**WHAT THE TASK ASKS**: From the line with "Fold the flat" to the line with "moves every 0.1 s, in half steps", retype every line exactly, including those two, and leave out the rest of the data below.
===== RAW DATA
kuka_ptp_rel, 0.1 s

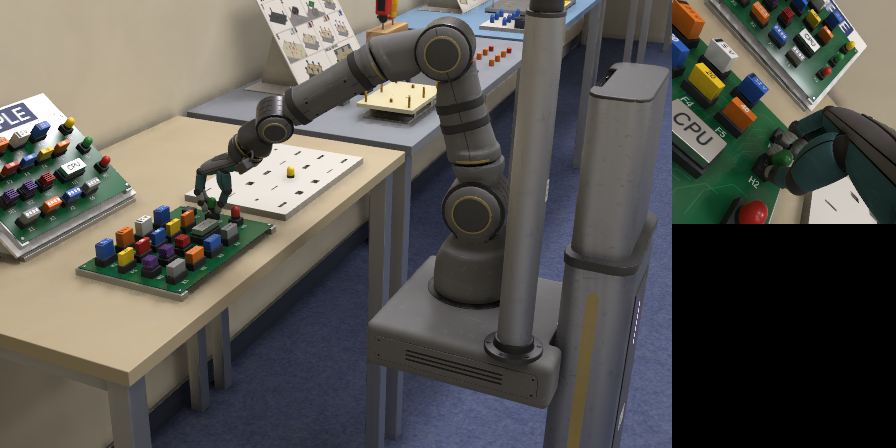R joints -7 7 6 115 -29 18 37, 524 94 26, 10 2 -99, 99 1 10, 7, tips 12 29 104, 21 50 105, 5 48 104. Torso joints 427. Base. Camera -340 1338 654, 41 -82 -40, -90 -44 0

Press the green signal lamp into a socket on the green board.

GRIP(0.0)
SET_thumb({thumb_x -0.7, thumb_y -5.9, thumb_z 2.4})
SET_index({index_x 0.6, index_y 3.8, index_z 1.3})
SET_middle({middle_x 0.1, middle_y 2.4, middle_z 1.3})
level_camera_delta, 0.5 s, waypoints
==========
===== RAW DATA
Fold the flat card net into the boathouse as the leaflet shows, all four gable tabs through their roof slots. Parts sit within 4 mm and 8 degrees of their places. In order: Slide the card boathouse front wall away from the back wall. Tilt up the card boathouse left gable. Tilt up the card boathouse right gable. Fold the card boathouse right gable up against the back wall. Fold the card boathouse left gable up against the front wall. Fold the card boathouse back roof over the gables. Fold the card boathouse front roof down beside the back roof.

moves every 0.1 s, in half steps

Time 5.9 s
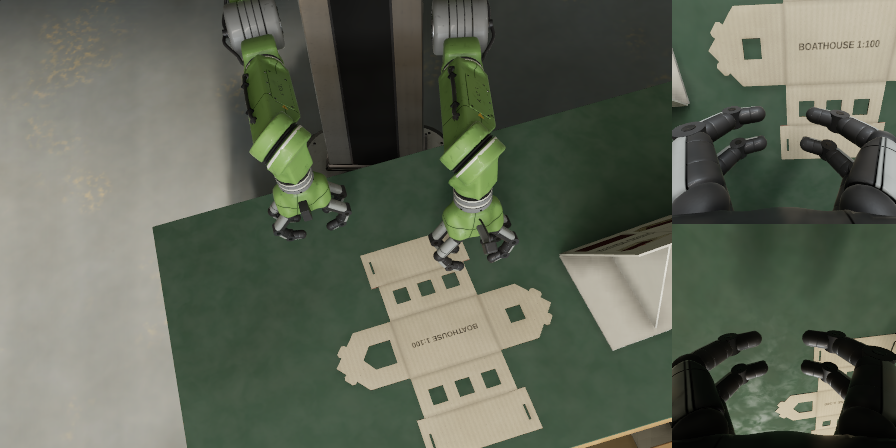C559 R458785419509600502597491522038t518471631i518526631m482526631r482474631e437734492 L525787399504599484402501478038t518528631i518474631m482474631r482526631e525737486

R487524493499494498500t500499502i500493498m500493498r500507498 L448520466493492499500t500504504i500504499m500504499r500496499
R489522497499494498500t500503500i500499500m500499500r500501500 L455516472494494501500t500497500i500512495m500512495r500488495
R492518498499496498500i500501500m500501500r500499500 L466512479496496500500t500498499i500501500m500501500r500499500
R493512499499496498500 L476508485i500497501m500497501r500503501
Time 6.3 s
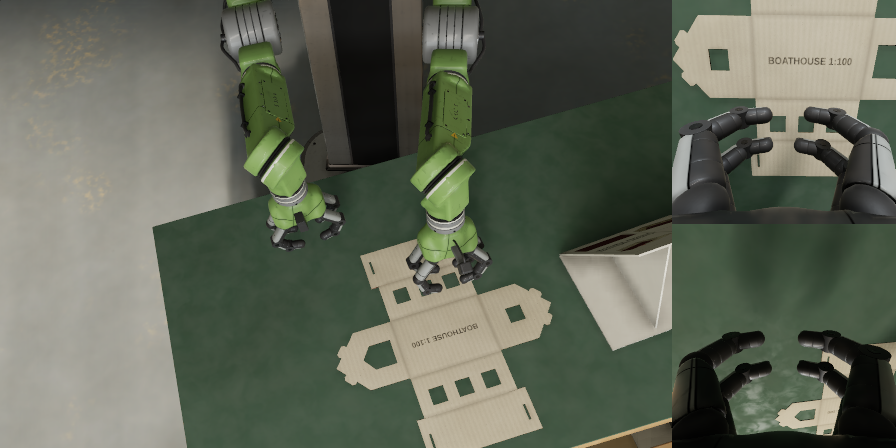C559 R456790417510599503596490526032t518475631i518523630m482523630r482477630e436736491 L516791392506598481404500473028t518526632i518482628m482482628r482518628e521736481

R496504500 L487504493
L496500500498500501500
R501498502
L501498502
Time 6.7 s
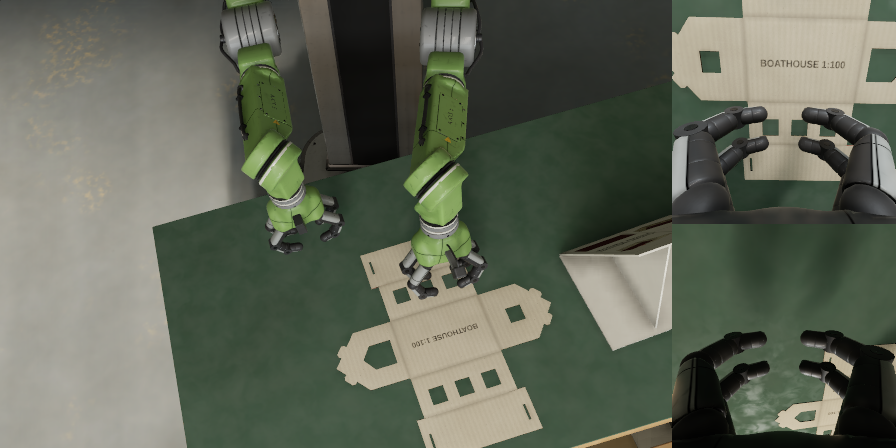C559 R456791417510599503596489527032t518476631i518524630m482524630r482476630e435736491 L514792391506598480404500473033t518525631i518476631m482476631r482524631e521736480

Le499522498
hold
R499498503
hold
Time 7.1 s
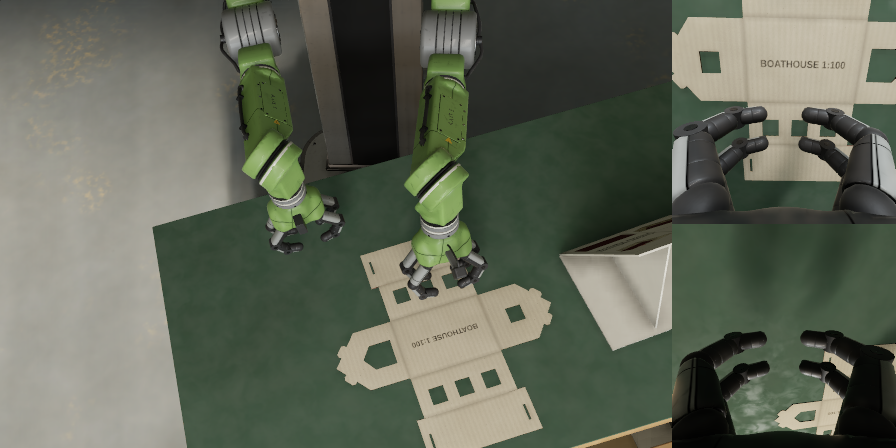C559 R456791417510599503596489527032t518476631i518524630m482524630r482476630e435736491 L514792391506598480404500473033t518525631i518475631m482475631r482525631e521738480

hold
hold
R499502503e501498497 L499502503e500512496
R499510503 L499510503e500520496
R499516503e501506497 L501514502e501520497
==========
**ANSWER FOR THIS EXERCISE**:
Fold the flat card net into the boathouse as the leaflet shows, all four gable tabs through their roof slots. Parts sit within 4 mm and 8 degrees of their places. In order: Slide the card boathouse front wall away from the back wall. Tilt up the card boathouse left gable. Tilt up the card boathouse right gable. Fold the card boathouse right gable up against the back wall. Fold the card boathouse left gable up against the front wall. Fold the card boathouse back roof over the gables. Fold the card boathouse front roof down beside the back roof.

moves every 0.1 s, in half steps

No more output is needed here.